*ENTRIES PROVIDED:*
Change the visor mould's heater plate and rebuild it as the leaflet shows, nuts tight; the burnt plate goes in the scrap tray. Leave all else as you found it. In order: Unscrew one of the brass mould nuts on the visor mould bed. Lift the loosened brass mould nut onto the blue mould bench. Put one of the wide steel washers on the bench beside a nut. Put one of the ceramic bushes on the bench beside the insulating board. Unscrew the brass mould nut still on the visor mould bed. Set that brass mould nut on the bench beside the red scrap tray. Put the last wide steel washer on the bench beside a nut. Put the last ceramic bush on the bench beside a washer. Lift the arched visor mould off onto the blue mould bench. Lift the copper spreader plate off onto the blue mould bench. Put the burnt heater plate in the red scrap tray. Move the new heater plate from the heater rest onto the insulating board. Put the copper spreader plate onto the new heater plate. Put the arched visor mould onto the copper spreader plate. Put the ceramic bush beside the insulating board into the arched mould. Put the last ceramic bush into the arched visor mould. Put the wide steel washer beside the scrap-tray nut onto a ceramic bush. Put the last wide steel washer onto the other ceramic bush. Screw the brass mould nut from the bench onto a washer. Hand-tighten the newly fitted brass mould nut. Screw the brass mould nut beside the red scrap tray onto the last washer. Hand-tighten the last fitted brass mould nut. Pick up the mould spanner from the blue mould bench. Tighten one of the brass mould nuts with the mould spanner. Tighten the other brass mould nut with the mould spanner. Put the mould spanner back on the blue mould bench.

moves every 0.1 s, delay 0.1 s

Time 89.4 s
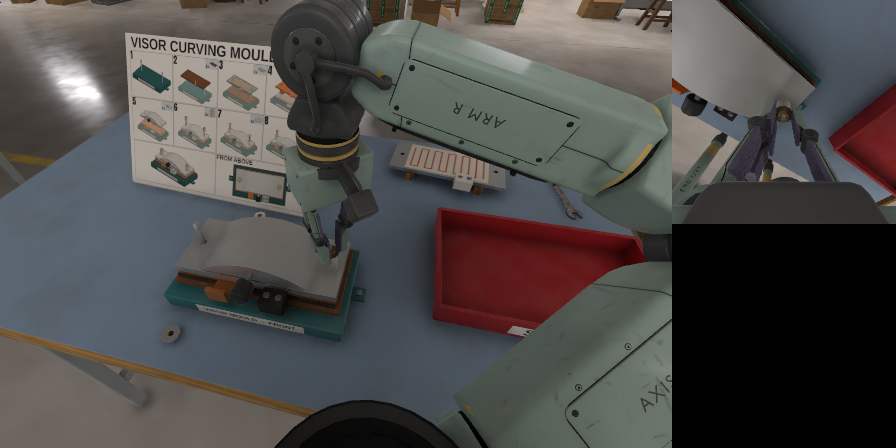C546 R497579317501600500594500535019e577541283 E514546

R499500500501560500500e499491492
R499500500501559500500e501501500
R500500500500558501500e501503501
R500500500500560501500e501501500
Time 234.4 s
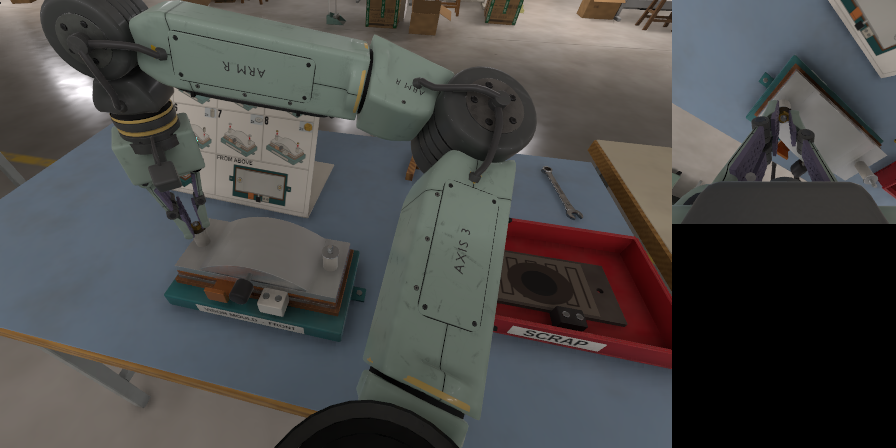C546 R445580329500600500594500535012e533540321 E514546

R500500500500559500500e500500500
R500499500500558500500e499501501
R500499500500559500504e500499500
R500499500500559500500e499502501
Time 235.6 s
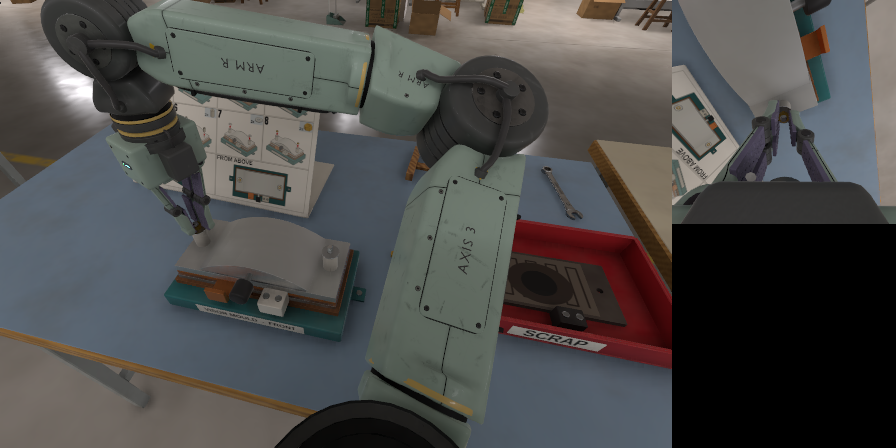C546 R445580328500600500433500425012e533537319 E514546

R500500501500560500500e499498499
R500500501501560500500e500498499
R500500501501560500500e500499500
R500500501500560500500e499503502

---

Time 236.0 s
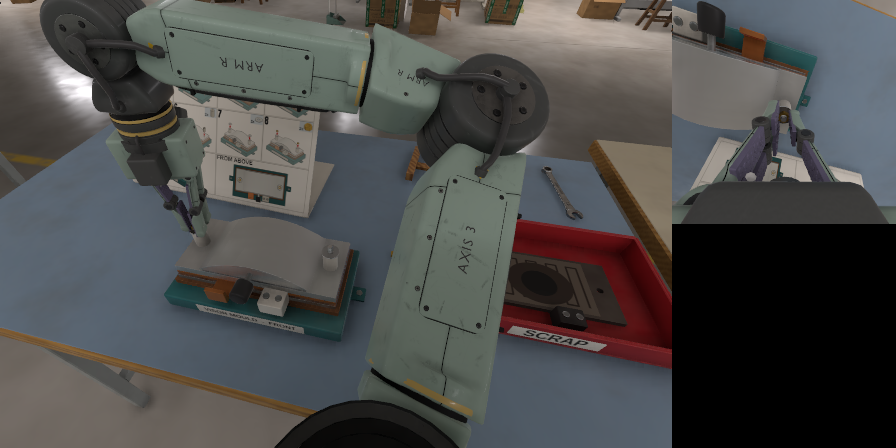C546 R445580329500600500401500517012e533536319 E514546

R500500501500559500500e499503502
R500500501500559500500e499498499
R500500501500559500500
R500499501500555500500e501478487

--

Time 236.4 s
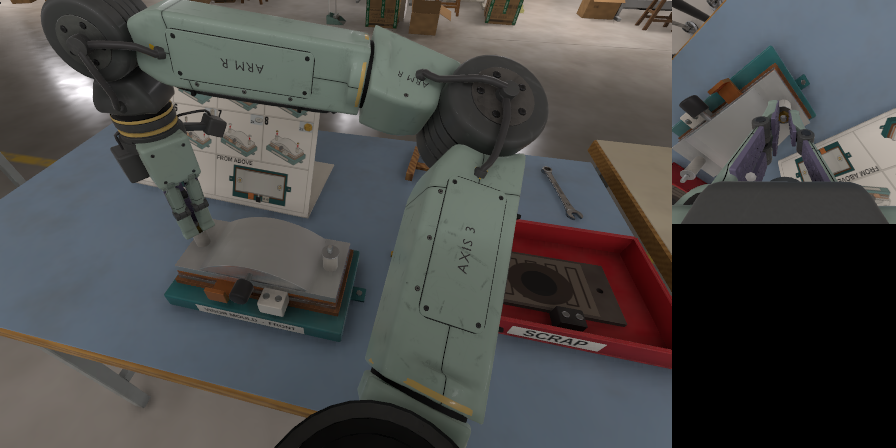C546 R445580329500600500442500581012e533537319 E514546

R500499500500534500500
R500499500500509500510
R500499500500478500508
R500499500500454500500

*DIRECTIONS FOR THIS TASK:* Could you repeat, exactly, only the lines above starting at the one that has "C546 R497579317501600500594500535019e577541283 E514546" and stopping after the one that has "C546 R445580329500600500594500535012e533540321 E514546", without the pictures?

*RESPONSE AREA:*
C546 R497579317501600500594500535019e577541283 E514546

R499500500501560500500e499491492
R499500500501559500500e501501500
R500500500500558501500e501503501
R500500500500560501500e501501500
Time 234.4 s
C546 R445580329500600500594500535012e533540321 E514546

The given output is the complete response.